After a quick internet search, I’d found the missing persons appeal for Maeve, and a home address for her parents. They were still searching. Nineteen years later and this perfect family, who looked like they had jumped straight out of a colourful Christmas TV advert, were still looking for their daughter.

I knew Henworth residents lived by their own rules – I’d seen darkness in all of them.

But would they really take a child?

Sam had been the one thing I’d asked for, for myself. Losing him, having him taken, then finding the photograph… it was like someone had knocked off my rose-tinted glasses. I couldn’t do it anymore, I wouldn’t. Spent was the mild mannered, submissive Chantelle. The Chantelle who had studied so she could forge her parents dodgy accounts; who had cared for the horses and tutored the kids whose parents were too drunk; who had kept those police officers happy in the hopes her parents would thank her, appreciate her, see her? I refused to be that Chantelle anymore.

As my hand finally pulled down the door handle, the lock clicked, reverberating through the plastic walls. I turned around one last time, taking in the worn red carpet, the unmade bed, the decaying kitchen.

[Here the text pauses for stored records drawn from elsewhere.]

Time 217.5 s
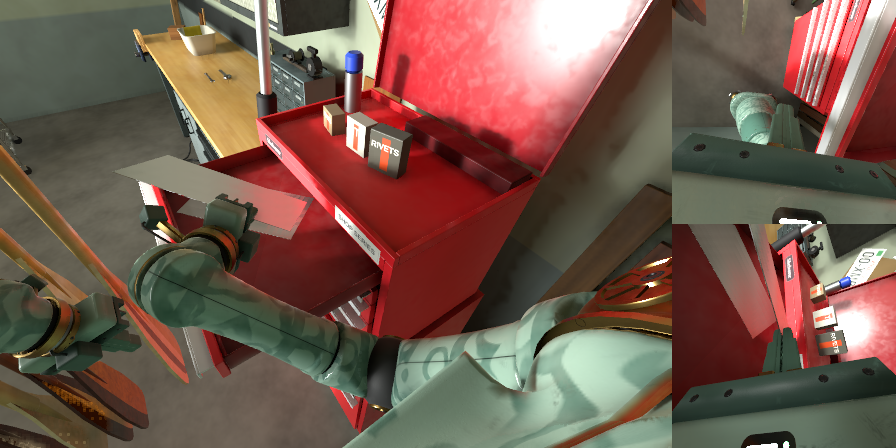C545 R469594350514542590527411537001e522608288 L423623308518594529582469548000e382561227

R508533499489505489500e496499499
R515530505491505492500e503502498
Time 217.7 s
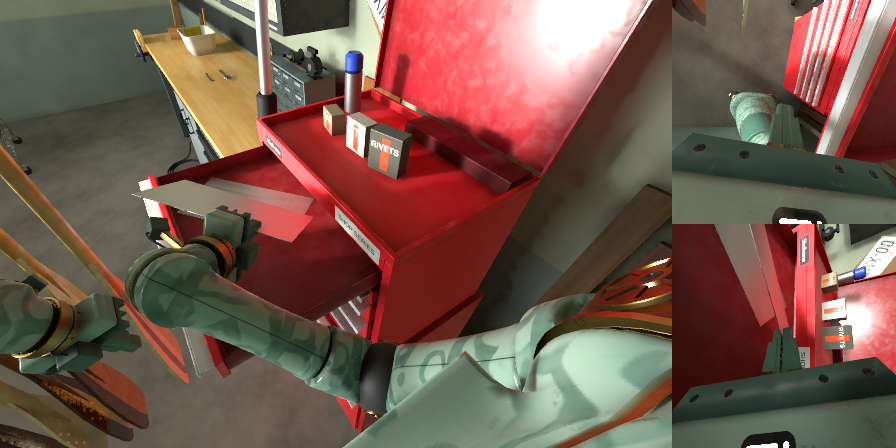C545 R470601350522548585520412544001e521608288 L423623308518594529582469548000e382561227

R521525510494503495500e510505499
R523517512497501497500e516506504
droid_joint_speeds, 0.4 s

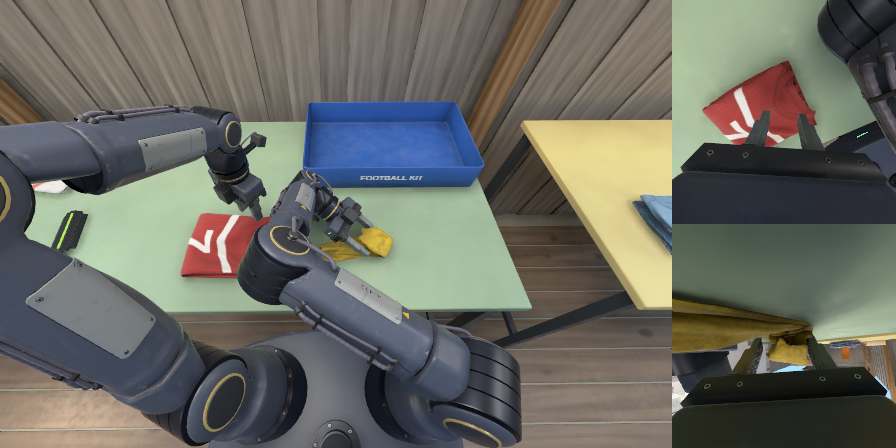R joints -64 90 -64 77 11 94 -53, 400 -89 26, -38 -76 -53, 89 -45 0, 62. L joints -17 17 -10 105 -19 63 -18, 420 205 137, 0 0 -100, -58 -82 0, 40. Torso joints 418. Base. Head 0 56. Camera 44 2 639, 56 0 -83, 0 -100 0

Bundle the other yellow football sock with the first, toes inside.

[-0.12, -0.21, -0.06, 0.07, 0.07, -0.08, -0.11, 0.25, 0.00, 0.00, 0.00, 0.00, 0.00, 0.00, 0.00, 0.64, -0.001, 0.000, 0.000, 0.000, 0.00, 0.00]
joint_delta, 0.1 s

No one remembers being five, do they?

The thought was intrusive and intimidating; it felt too big, especially for that moment. So, I pushed it out and packed it neatly away for later. Anyone with my upbringing would dream of being the child of those perfect people; of growing up in that beautiful house; of having a whole website dedicated to finding her and bringing her home.

Stop.

I would reach out to Maeve’s parents, tell them what I’d found, do the right thing, whatever the cost. They deserved closure. This wasn’t about me.

I flung open the door.

Panting to catch my breath after running to the car, I fell into the worn seat and twisted the key in the ignition. Everything was going too fast, yet the world around me seemed to slow, as if time itself was aiding me. My eyes focused on the fuel gauge, not blinking, as the needle moved painfully slowly.

I exhaled. It was past the first mark, that was enough to get me out.

My foot pressed down forcefully on the accelerator, sending the car lurching forwards, gravel spitting behind me. I was doing it. I was really doing it. The gate was open. The road was right there.

I can do this.

My heart couldn’t take any more beatings, my soul any more weight after being forced to look the other way, time and again. I wasn’t cut out for this life. I couldn’t let things go or turn a blind eye anymore. All I could see in my mind was little Maeve clutching that teddy.

I heard yelling as I neared the gate, but Marcus was too late. I swerved violently onto the road, clinging to the steering wheel like my life depended on it. Because, for the first time, it felt worth the risk.